One of the joys of Touch ID on a Mac laptop is using Apple Pay without needing an iPhone or iPad at hand to validate a secure credit or debit card transaction. This was extended to M1 Macs with the Magic Keyboard with Touch ID, which allows an iMac or Mac mini to add Touch ID through a special wireless connection to an M1 Mac’s Secure Enclave module.
But some readers have found Apple Pay disabled. In the Wallet & Apple Pay system preference pane, macOS offers the explanation “Apple Pay has been disabled because the security settings of this Mac were modified.” Several different causes could be the root, and Apple omits one for M1 Macs in the document linked via a Learn More button in the pane.
Full Security on an Intel or M1 Mac
To ensure Apple Pay works, system security must be set to Full Security on both Intel and M1-series Macs. This requires restarting or starting up in recoveryOS and then using the Startup Security Utility to reset system security.
You may have downgraded security on an Intel Mac to boot off an external volume or to install some low-level drivers for third-party software. With an M1 Mac, the most likely reason is you enabled its Reduced Security mode to install a kernel extension required by some software that taps into low-level drivers, like some of Rogue Amoeba’s audio software. (Apple doesn’t yet provide hooks in macOS for M1 Macs that allow certain kinds of direct access to system input and output without reducing security.)
With a reduced-security macOS startup, Apple may be unable to create the level of integrity it and the credit-card system requires for mobile payments that match the degree offered by a point-of-sale system accepting a chip on a card. If so, Apple Pay is disabled on the Mac. (Apple explains in technical detail how this relates to the M1 security policy process in this platform security document.)
There are separate paths on how to re-enable Full Security by Mac architecture type. Apple offers a full page walkthrough on reverting to Full Security with an Intel Mac with a T2 Security Chip. For an M1-series Mac, look at the “Change the security policy” heading in this support document.
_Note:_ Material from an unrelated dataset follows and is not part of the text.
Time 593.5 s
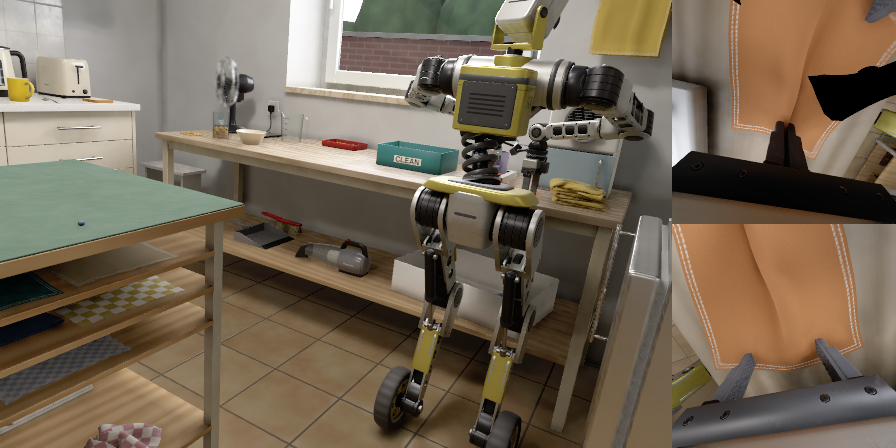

Apple also suggests other causes:
- If you have a laptop, its lid must be open. This makes sense because how would you otherwise use the Touch ID sensor? There’s an exception: you can still use the sensor on a Magic Keyboard with Touch ID with an M1-series Mac with the lid closed. (Apple doesn’t list this exception; I tested it, and it works.)
- In the Software Update preference pane, click Advanced: the “Install system data files and security updates” box should be checked for automatic installation.
- Apple also notes more ambiguously that macOS disables Apple Pay “when it detects third-party software or malware that affects its ability to keep your payment information secure.”
You might wonder why Safari continues to allow you to fill in stored credit and debits cards from Safari > Preferences > Autofill if Apple Pay is disabled? Safari doesn’t perform a mobile payment transaction when it auto-fills card information—it just drops the information in without additional typing. Safari doesn’t even store the card’s verification code, the CVV, which must be entered manually.
Credit-card processors that manage transactions for online retailers treat form-entered cards as among the most potentially fraudulent transactions; they don’t differentiate—nor do they have a way to—between browser auto-filled card details or those entered manually. Apple Pay mobile payments are among the least likely to be fraudulent because of the way the transaction is created and validated, and are scored for risk accordingly.